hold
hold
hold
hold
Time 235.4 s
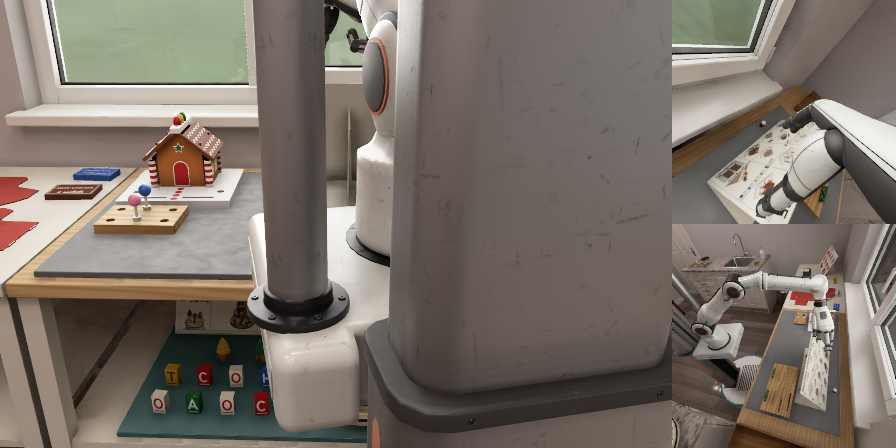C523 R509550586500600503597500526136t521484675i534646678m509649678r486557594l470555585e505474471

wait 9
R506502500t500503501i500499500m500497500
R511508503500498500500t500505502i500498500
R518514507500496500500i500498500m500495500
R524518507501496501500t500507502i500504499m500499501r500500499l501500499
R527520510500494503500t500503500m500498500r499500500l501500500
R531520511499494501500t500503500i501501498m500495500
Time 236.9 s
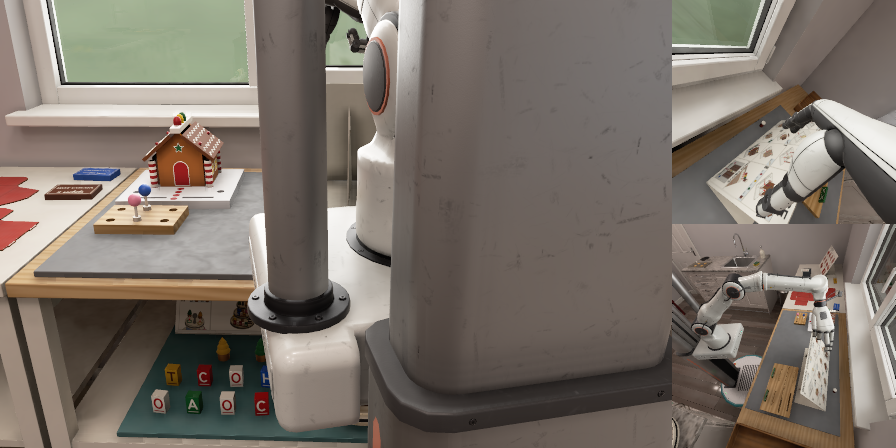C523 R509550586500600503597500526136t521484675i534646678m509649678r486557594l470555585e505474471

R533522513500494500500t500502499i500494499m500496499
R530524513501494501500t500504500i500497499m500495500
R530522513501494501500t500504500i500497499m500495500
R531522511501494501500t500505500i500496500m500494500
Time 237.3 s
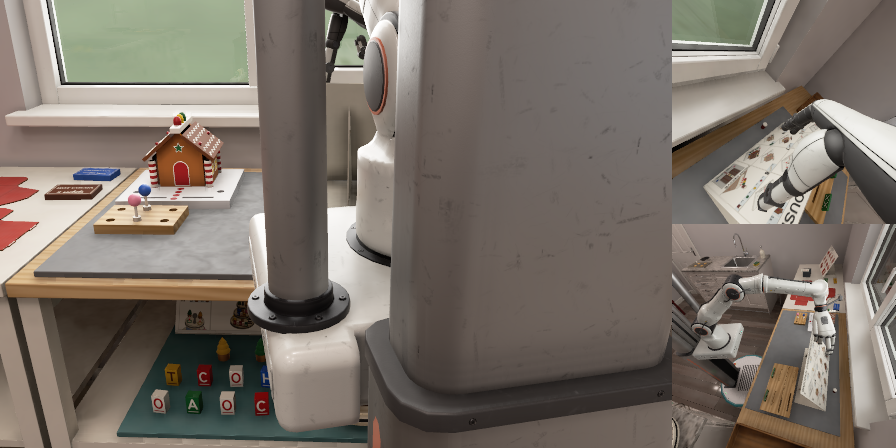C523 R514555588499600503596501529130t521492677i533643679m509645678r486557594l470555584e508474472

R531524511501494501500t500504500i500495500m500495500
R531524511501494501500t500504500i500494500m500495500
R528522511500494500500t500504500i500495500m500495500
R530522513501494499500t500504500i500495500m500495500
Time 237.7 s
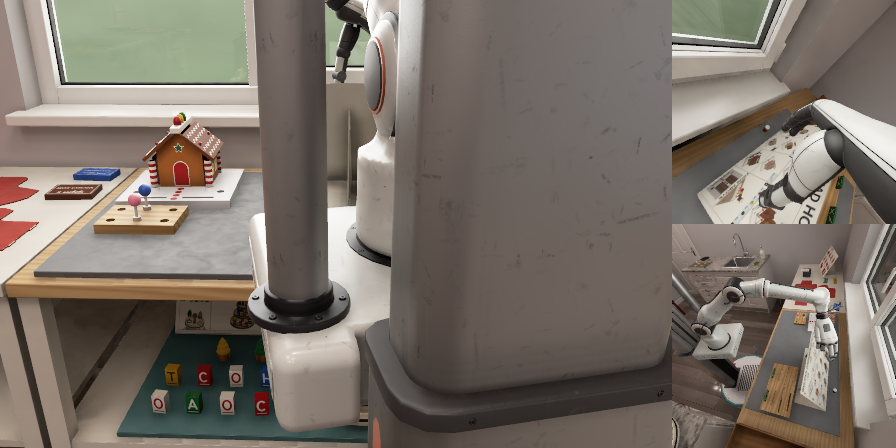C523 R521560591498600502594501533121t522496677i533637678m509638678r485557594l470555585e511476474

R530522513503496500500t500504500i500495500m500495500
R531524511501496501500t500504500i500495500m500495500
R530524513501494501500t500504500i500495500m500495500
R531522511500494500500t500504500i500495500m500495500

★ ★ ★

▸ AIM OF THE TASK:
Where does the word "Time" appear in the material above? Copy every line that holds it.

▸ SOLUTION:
Time 235.4 s
Time 236.9 s
Time 237.3 s
Time 237.7 s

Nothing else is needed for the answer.